Spring 2012 Undergraduate Research Project Descriptions

All applications are due by 12pm on November 30, 2011.

Deadline has been extended to 12pm on Tuesday, December 6, 2011.


Probability, Data and Simulation

Professor David Aldous

I have a variety of projects, ranging from seeking interesting data over the web to running simulations of stochastic processes.   See http://www.stat.berkeley.edu/~aldous/Research/Ugrad/ugrad_res.html  for explicit suggestions and examples of previous projects, and see http://www.stat.berkeley.edu/~aldous/157/topics.html for implicit suggestions.  I am happy to meet with students and discuss which projects might fit their own interests and expertise.


Evaluation of Similarity Metrics (SimBench)

Professor Jim Pitman

This project aims to build a test collection and to develop a test methodology that can be used to evaluate similarity measures for the purpose of Scientific Recommender Systems.

The student’s tasks would be to support the team in:

1.  Verify existing and implement new similarity metrics (citation- and text-based)

2.  Assist the team in improving the evaluation methodology

3.  Running some statistical analysis on the results

 

The student is expected to work approx. 10 hours per week. Good statistical knowledge and some programming experience in Java would be beneficial.

 


Evaluation of meta data extraction tools


Professor Jim Pitman


As part of our ongoing research we are building a database for storing bibliographic data of scientific documents.
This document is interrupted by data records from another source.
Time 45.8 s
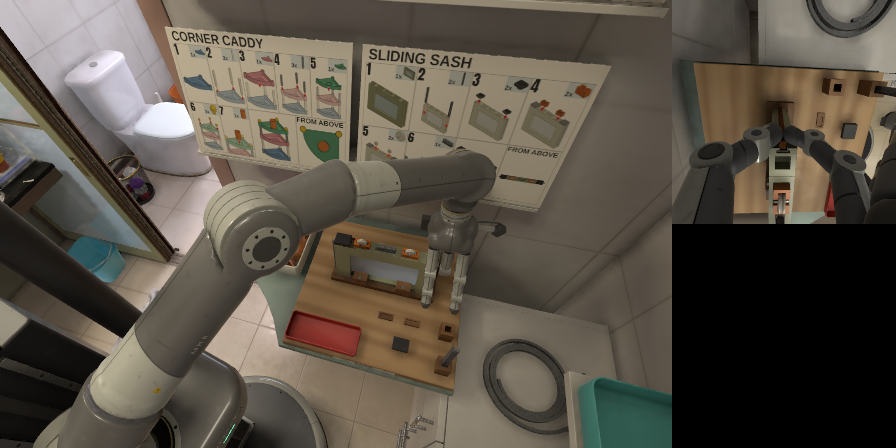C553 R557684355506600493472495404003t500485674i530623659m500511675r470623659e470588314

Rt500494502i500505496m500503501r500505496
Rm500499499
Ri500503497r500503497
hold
These documents are usually available in PDF format. To be able to add these documents to the database, tools to extract the meta data from PDF documents are required. As part of this project, a framework for PDF meta data extraction tools was developed that makes these tools interchangeable. A first oversight of available tools revealed different strengths and weaknesses of all of them.

The students first task will be the evaluation of available tools on a larger data set. That requires:

    - choosing and importing a test collection
    - building an environment for automated measuring the tools performance
    - statistical analysis of the results

The results should then guide the further implementation of meta data extraction tools in the project environment.
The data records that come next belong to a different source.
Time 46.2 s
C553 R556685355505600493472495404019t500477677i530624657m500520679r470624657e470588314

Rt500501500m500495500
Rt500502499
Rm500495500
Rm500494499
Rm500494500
The student is expected to work approx. 10 hours per week. Some statistic skills and knowledge of the Java programming language are required.

Precinct-Based Voting Systems and Voter Anonymity

Professor Philip B. Stark

Precinct-count optical scan (PCOS) voting systems, which are used in Alameda County, Contra Costa County, Marin County, and many other California counties, scan ballots cast by voters in polling places.  These hand-marked ballots drop through the scanner into a ballot box.

It is widely claimed that as the ballots fall into the ballot box, they are in effect shuffled, which protects voter anonymity: Even if you observed the order in which people voted, you would not be able to tell which ballot was cast by which voter once the ballots "mix" in the ballot box.

Is this true?

This project will involve visiting the offices of the Registrar of Voters of three Bay-Area counties that use PCOS systems made by three different voting equipment vendors.  We will conduct an experiment: feed numbered ballots through PCOS systems and measure how well the systems shuffle ballots, using statistical tests.  For instance, we will estimate the average fraction of ballots that end up in their original order, for each vendor's equipment.

Touchscreen voting systems deployed in California "shuffle" the order of electronic records of voters' selections relative to the paper print-out of the voters' selections, again with the purported goal of protecting voter anonymity.  How well does the software shuffle the electronic records?  Does it use a random permutation? Does it use a pseudo-random number generator?  If so, is it a good one? If so, how is the seed selected? Is the shuffling deterministic? Can the shuffling be reversed? *If* we can get official access to the systems and software, we will quantify how well these systems shuffle.

This project is time-sensitive.  The data will be collected in January and February; we must submit an article describing the experiment and results by April.